An IASH Work-in-Progress seminar, delivered by Professor Peggy Levitt (Visiting Research Fellow 2023; Wellesley College and the Global (De)Centre)
Move Over, Mona Lisa. Move Over, Jane Eyre: DeCentering the World’s Universities, Museums and Libraries
In 2021, the Tanzanian writer, Abdulrazak Gurnah, won the Nobel Prize for Literature—the first Black writer to win since Toni Morrison in 1993. Yet as New York Times Reporter Alexander Alter asked, “He won the Nobel Prize. Why are his books so hard to find? Afterlives, which explores the brutality of Germany’s colonial rule in East Africa, came out in Britain in September 2020 and was hailed as a masterpiece but it failed to reach a large audience and wasn’t even published in the United States” (Alter 2021).
What’s wrong with this picture? If everyone agrees that the world’s universities, museums, and libraries must become more diverse, why is progress so slow?

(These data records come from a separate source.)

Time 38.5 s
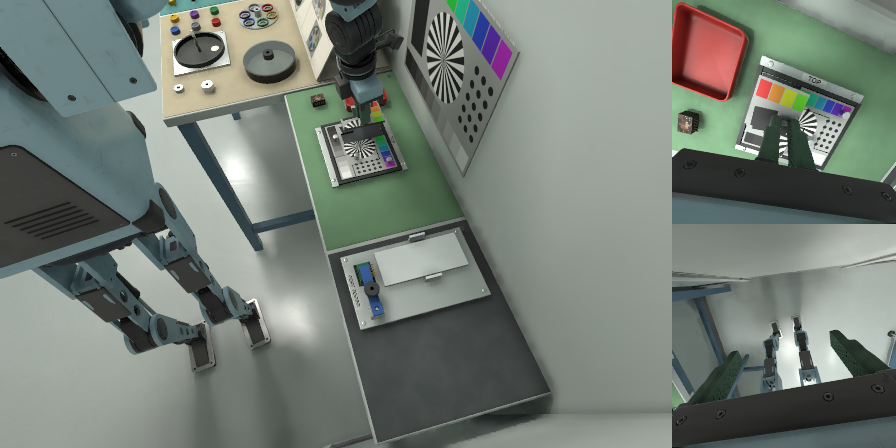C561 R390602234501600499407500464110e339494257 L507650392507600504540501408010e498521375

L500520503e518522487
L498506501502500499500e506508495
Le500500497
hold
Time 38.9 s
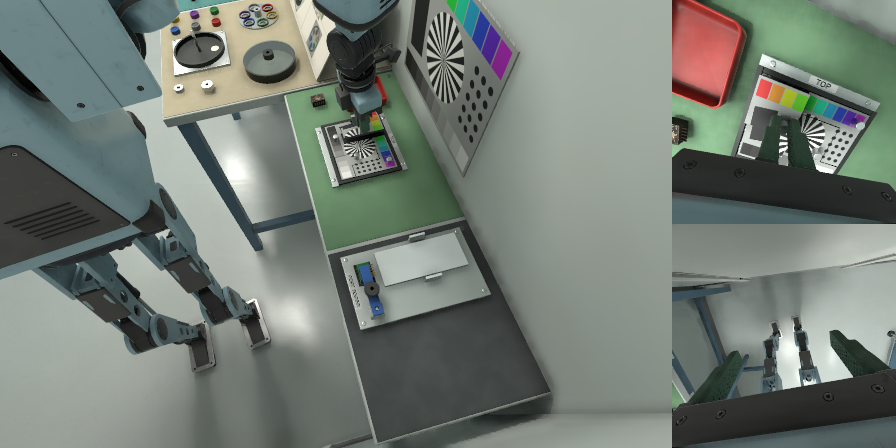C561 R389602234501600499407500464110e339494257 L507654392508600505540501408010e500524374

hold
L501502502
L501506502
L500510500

The answer is the inequality pipeline—a set of gates that aspiring arts and writers must pass through for their work to circulate globally. The pipeline begins when a toddler in the US or Europe is surrounded by art supplies while a toddler living outside these regions is left empty-handed. It continues when a work by an author writing in a European language gets translated and circulates widely while her peer writing in Arabic or Hindi is read only by people back home. And it extends through structures of the cultural and academic worlds to what gets taught in the university classroom or textbook.
My talk, based on the book I am working on while at IASH, tells how artists and writers from Argentina, Lebanon, and South Korea negotiate their way through the nodes of the pipeline and what enables some to travel easily while blocking others at every step along the way. While unequal relations of economic and political power explain a lot, we need a much more granular view to begin to change things—to understand all the ways, big and small, the inequality pipeline works in order to disrupt it. I tell the story of people who are changing the art and literary worlds from within and of people who are decentering them from the margins. Taken together, these efforts bring us closer to moving over the Mona Lisa and Jane Eyre.